Shout Factory // R // November 2, 2010
List Price: $19.93 [Buy now and save at Amazon]

Review by Brian Orndorf | posted October 19, 2010 | E-mail the Author


"Not of this Earth" first came into my life when I was around 13 years of age. Despite its Roger Corman-produced shenanigans and endearing B-movie fixings, I was more interested in the actions of the film's nubile star, Traci Lords. Revisiting the film two decades later for this review, I'm able to appreciate the picture's ragged low-fi spectacle, lively sense of humor, and the rather creative ways its stretches its budgetary dollar. Yet, my attention returns to Traci Lords, capture here in all her post-porn, pre-mainstream magnificence, matched exceedingly well with Corman's pervy exploitation legacy.
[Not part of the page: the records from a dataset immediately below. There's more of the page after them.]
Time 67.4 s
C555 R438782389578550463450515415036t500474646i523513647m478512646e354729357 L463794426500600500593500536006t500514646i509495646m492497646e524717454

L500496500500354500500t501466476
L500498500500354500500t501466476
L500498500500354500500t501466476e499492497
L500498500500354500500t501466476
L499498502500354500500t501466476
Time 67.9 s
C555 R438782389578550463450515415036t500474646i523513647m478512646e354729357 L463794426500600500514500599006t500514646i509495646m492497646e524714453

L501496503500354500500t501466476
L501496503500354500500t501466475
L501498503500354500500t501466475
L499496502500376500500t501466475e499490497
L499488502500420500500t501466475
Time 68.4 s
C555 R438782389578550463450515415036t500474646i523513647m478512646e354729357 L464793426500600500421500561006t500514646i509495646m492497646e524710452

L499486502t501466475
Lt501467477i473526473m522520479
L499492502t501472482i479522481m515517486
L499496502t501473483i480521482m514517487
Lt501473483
Visiting Earth from the planet Davanna, Mr. Johnson (Arthur Roberts) has come to test the human blood supply, hoping to save his vampiric home world from starvation. Nadine (Traci Lords) is a nurse assisting the aloof alien-in-sunglasses with his blood transfusions, taking residence inside his mansion, where wisecracking parolee Jeremy (Lenny Juliano) also calls home, working as Mr. Johnson's chauffer. Taking hookers, backseat lovers, and strippers as victims, the mysterious visitor is attracting unwanted attention from his staff, with Nadine teaming up with a doctor (Ace Mask) and her cop boyfriend (future "Blind Date" host, Roger Lodge) to investigate Mr. Johnson's ultimate interstellar goal.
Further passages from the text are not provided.